Современный французский детективный роман
Шрифт:
— Что ты будешь делать эти два дня, бедный мой Фернан?
— Ей-богу, не знаю.
— Найдутся, наверное, какие-нибудь клиенты в округе, которых надо посетить?
— А-а! Клиенты всегда найдутся.
— Твой чемодан в машине?.. Бритва?.. Зубная щетка?..
— Да. Все готово.
— Тогда удираем. Высадишь меня на площади Коммерс.
Равинель подошел к гаражу, а она тем временем закрыла двери, не спеша заперла на два оборота. Тусклый свет фонарей пробивался сквозь белую завесу. Теплый туман попахивал тиной. Где-то там, у реки, трещал с перебоями дизельный мотор. Люсьен села рядом с Равинелем. Тот нервно переключил скорость, поставил машину у тротуара. Потом резким толчком задвинул двери гаража, ожесточенно щелкнул замком, выпрямился, оглянулся на дом и поднял воротник пальто.
— Поехали.
Машина
— Только бы никто не видел, как я выхожу из машины, — прошептала Люсьен.
Вскоре они увидели красный сигнальный фонарь возле Биржи и горящие огоньки трамваев, стоявших у площади Коммерс.
— Высади меня тут.
Она наклонилась и поцеловала Равинеля в висок.
— Не дури и не волнуйся. Ты прекрасно знаешь, дорогой, что это было необходимо.
Хлопнув дверцей, Люсьен вошла в плотную серую стену тумана, чуть дрогнувшую под натиском ее тела. Равинель в одиночестве сжимал подрагивающую баранку. И тут его пронзила уверенность, что этот туман… Нет!
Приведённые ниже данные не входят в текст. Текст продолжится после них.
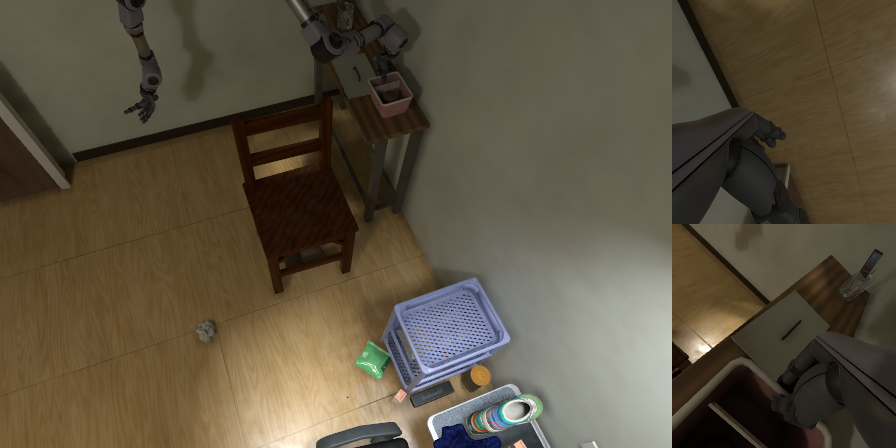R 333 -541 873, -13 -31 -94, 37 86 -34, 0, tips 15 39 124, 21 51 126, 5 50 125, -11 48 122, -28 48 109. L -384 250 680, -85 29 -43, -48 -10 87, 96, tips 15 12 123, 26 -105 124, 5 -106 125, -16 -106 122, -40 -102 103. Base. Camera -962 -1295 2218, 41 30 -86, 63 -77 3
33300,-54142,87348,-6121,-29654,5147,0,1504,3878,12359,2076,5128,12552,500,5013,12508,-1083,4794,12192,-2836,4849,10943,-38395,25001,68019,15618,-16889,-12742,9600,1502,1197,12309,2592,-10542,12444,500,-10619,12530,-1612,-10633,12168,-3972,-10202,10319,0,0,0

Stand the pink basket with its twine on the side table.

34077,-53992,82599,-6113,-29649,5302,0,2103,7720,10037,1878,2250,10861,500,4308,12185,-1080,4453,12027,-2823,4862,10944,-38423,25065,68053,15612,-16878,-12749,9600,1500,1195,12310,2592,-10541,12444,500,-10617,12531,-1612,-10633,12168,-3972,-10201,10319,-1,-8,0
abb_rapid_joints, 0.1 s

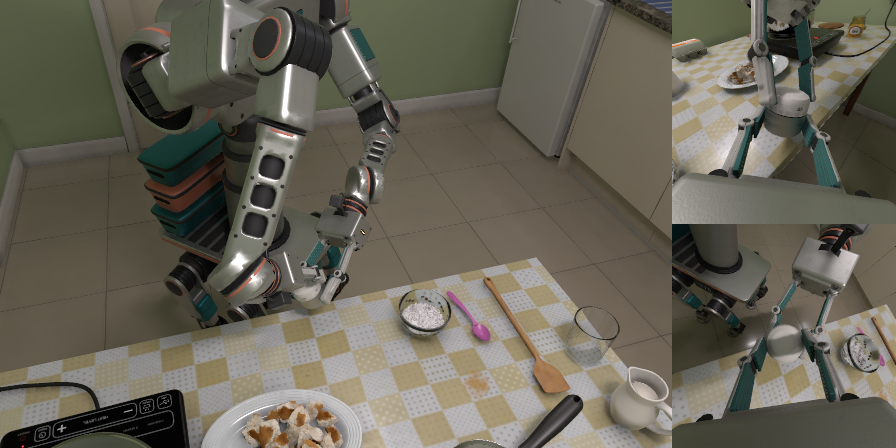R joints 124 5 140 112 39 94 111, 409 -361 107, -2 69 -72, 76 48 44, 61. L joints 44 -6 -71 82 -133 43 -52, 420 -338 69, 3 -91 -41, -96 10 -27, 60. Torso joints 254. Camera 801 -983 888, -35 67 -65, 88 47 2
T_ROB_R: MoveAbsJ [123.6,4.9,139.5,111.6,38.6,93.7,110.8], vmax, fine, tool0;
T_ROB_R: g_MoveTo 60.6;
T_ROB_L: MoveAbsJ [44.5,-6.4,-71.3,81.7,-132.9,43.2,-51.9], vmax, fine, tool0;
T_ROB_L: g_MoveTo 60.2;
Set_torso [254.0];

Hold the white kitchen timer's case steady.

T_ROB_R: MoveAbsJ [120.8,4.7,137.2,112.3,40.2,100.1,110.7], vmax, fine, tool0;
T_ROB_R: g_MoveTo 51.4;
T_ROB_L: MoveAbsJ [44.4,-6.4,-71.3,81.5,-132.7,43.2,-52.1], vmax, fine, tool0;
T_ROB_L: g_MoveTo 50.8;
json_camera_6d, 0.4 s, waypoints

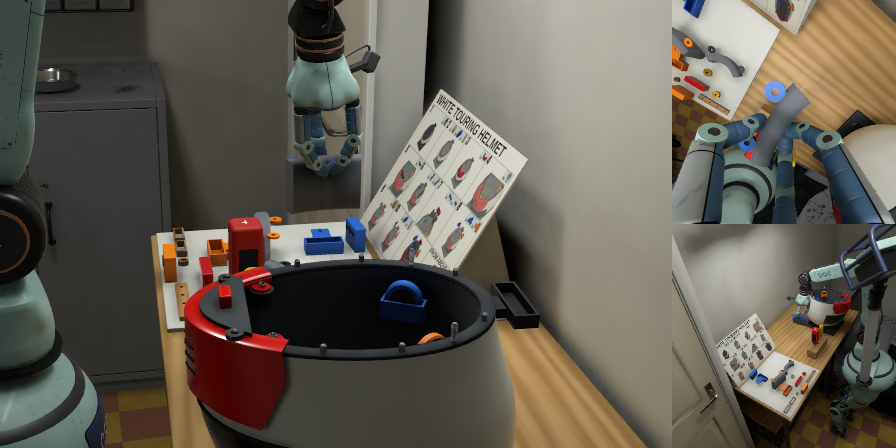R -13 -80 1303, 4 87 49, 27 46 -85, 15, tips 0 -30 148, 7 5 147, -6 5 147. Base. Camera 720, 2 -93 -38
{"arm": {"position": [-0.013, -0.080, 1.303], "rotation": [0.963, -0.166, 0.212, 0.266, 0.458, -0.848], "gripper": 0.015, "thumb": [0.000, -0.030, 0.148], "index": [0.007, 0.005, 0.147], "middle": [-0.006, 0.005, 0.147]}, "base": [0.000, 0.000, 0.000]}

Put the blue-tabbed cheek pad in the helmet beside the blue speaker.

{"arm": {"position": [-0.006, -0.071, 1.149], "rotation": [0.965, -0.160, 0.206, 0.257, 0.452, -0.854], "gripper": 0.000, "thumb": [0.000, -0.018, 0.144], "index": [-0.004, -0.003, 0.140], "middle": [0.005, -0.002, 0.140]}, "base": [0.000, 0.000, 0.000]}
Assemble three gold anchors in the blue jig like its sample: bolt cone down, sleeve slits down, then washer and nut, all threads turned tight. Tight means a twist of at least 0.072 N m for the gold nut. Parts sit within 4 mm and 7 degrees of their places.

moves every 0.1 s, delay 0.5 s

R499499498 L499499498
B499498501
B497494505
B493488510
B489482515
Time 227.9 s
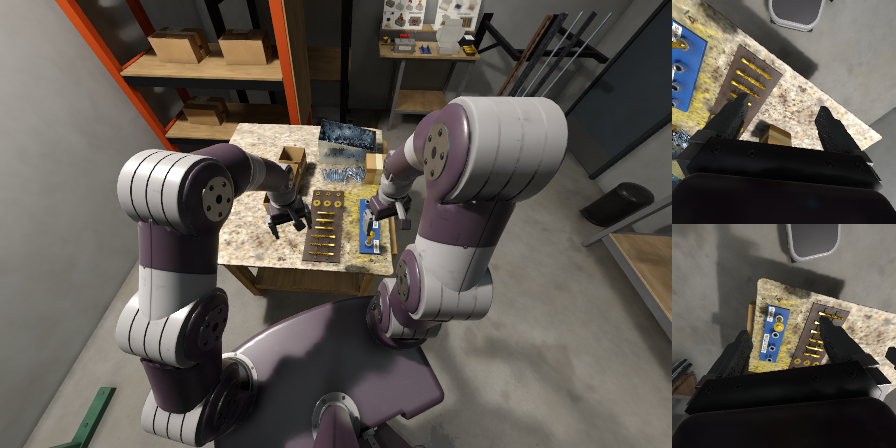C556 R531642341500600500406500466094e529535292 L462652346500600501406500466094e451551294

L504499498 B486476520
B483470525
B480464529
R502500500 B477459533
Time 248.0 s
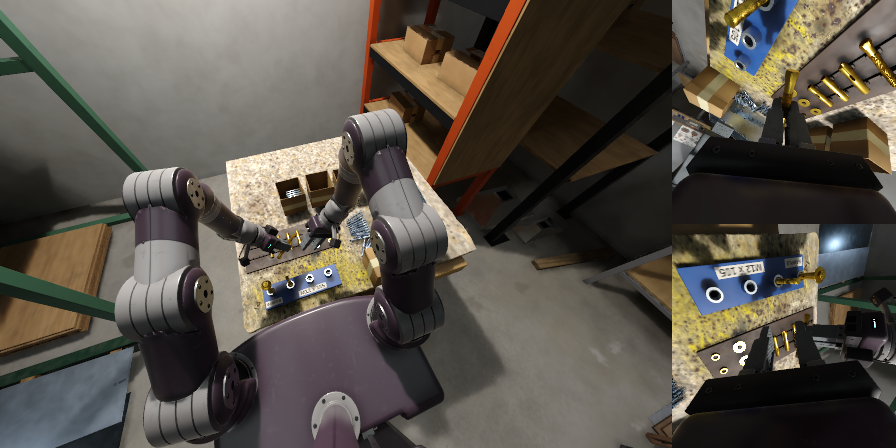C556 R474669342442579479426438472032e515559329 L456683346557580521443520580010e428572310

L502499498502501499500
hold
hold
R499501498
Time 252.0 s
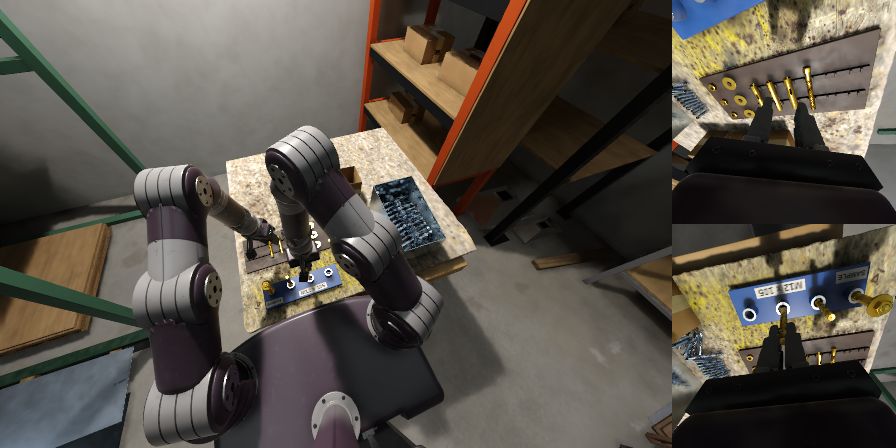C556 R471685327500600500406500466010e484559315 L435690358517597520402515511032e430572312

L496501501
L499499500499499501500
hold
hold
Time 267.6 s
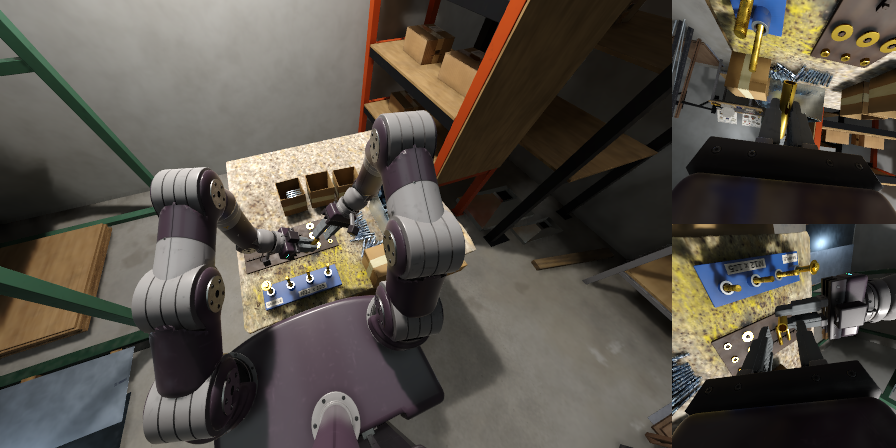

Это неспроста… Он, Равинель, сидит здесь в металлической коробке, и словно ждет судного дня… Эх, Равинель… Самый обыкновенный человечишка, в сущности, неплохой, в зеркальце были видны его кустистые брови. Фернан Равинель, идущий по жизни, вытянув руки, как слепой… Вечно в тумане. Вокруг едва различимые, обманчивые силуэты… Мирен… А солнце так и не проглянет. Никогда. Ему не выбраться из тумана, ни конца, ни края туману. Неуспокоенная душа! Призрак! Эта мысль давно мучила Равинеля. Что, если он и в самом деле всего лишь призрак?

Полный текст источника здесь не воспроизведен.